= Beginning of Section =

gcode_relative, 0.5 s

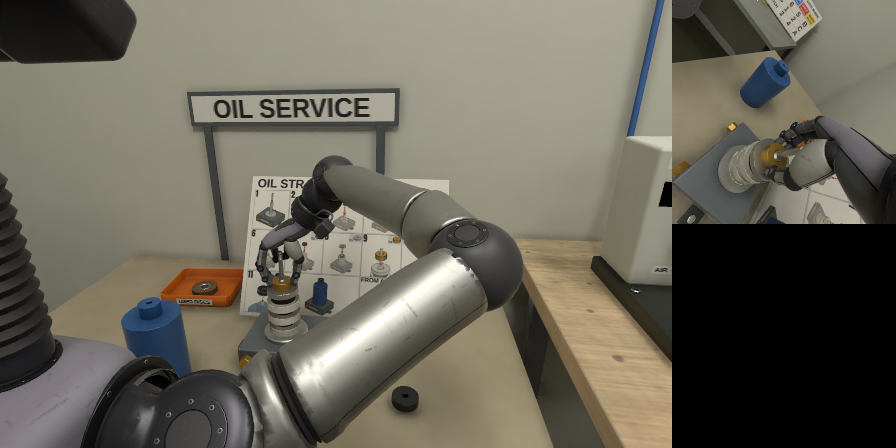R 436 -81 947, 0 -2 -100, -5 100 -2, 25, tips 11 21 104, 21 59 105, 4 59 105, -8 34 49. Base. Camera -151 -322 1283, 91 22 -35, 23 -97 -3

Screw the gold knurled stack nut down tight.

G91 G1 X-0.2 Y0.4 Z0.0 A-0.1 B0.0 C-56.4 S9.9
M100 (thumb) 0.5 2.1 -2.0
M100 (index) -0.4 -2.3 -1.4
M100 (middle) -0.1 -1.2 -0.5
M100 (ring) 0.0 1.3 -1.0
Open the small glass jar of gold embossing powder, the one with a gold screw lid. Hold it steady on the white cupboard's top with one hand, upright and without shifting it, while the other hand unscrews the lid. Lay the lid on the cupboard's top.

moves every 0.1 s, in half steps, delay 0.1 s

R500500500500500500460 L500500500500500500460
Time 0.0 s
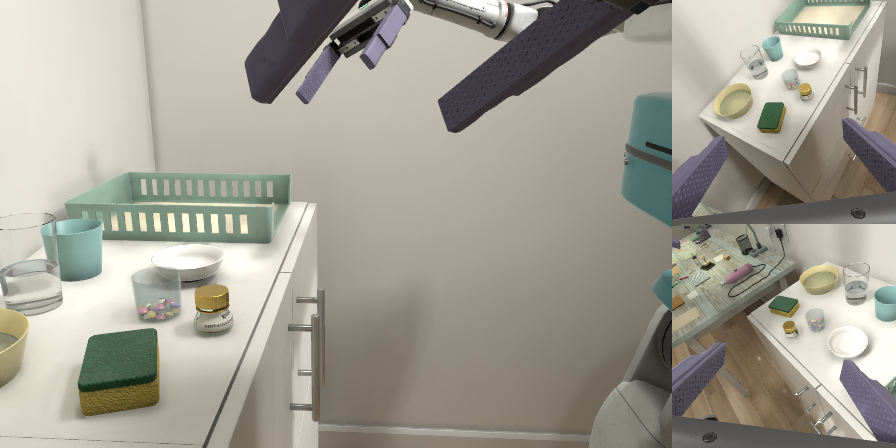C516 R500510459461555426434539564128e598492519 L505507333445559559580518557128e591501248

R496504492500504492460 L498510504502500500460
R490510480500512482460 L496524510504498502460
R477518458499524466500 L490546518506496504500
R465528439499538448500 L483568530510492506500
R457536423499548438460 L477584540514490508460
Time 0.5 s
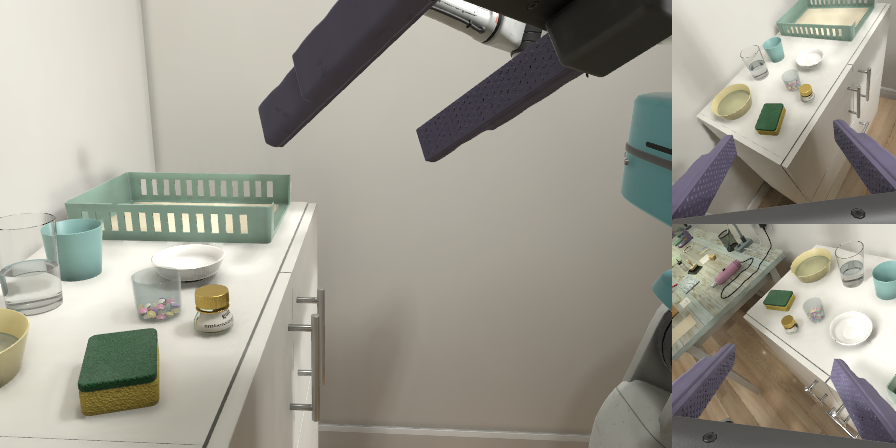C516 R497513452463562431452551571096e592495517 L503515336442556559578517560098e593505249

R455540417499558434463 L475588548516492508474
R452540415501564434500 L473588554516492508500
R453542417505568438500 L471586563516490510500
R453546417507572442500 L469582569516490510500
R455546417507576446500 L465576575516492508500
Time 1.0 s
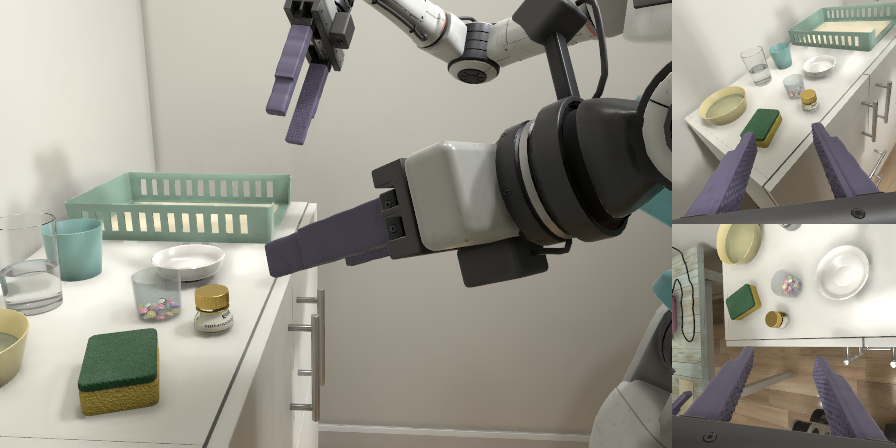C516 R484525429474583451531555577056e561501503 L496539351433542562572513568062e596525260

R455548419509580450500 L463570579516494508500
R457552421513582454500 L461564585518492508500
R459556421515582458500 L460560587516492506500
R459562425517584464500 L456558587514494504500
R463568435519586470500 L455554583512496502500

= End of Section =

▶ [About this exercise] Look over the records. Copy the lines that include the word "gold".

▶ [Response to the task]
Screw the gold knurled stack nut down tight.
Open the small glass jar of gold embossing powder, the one with a gold screw lid. Hold it steady on the white cupboard's top with one hand, upright and without shifting it, while the other hand unscrews the lid. Lay the lid on the cupboard's top.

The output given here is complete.